Everyone should check out Sugar though. I got lucky and got to go through it yesterday and the place is freaking nice. Should be a great spot for good clean gay fun - just like Dan likes it.

Sounds like Basic Plumbing issues to me. Sugar ain't so sweet after all...

if only there was something else to do tonight...

Too bad Comeback has become heavily infiltrated by the folks we were trying to avoid: mid-thirties mainstream gays from Manray.

Dear Dan,

Is it every alright to call Sugar, this one straight up Pike, Fagbar if we homo-friendly, you know, the ones who will be drinking beer in the corner and wiggling like they it and who will go back to their straight friends and gush-them-up on Sugar by referring to it as a fagbar?


Or is that a honorfic reserved only for card-carrying Family to use with the Brothers and the Sisters?

WARNING - non-queers calling ME a faggot will get either spit on, maced or punched, depending on the context. how idiotic for straight guys to assume they have 'that right'

The straight guys at the Stranger call me faggot all the time. Please come mace them.

Sorry, FITS. I should have said: Yes, yes—go to Comeback. Unless you're an old fag, it seems. Thank God I'm still 34.

Is the use of "faggot" or "fag" like the use of "nigger" or "nigga?" That is to say, circumspectly...?

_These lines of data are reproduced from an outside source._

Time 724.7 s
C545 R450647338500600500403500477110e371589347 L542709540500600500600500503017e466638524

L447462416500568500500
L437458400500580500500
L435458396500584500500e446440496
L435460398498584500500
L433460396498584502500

Here's what Google has to say on the etymology of "faggot": faggot (1)
1279, "bundle of twigs bound up," from O.Fr. fagot "bundle of sticks," from It. faggotto, dim. of V.L. *facus, from L. fascis "bundle of wood" (see fasces). Esp. used for burning heretics (a sense attested from 1555), so that phrase fire and faggot was used to mean "punishment of a heretic." Heretics who recanted were required to wear an embroidered figure of a faggot on their sleeve, as an emblem and reminder of what they deserved.

faggot (2)
"male homosexual," 1914, Amer.Eng. slang (shortened form fag is from 1921), probably from earlier contemptuous term for "woman" (1591), especially an old and unpleasant one, in reference to faggot (1) "bundle of sticks," as something awkward that has to be carried (cf. baggage). It was used in this sense in 20c. by D.H. Lawrence and James Joyce, among others. It may also be reinforced by Yiddish faygele "homosexual," lit. "little bird." It also may have roots in Brit. public school slang fag "a junior who does certain duties for a senior" (1785), with suggestions of "catamite," from fag (v.). This was also used as a verb.

In this (ahem) light, I think the term is best left to faggots themselves.

So alright then, all you gay-friendly straights, SLOG has spoken.

Let that bar next door to the ol' Comet, the one with the sign reading: "SUGAR" forever be known as: "That new bar next to the Comet that is SO GAY that even Dan Savage calls it Fagbar."

Kind'a the way we refer to Manray as “that place with the really gay name.” Not to be confused with the Honeyhole, which is “that place with the really lesbian sounding name”.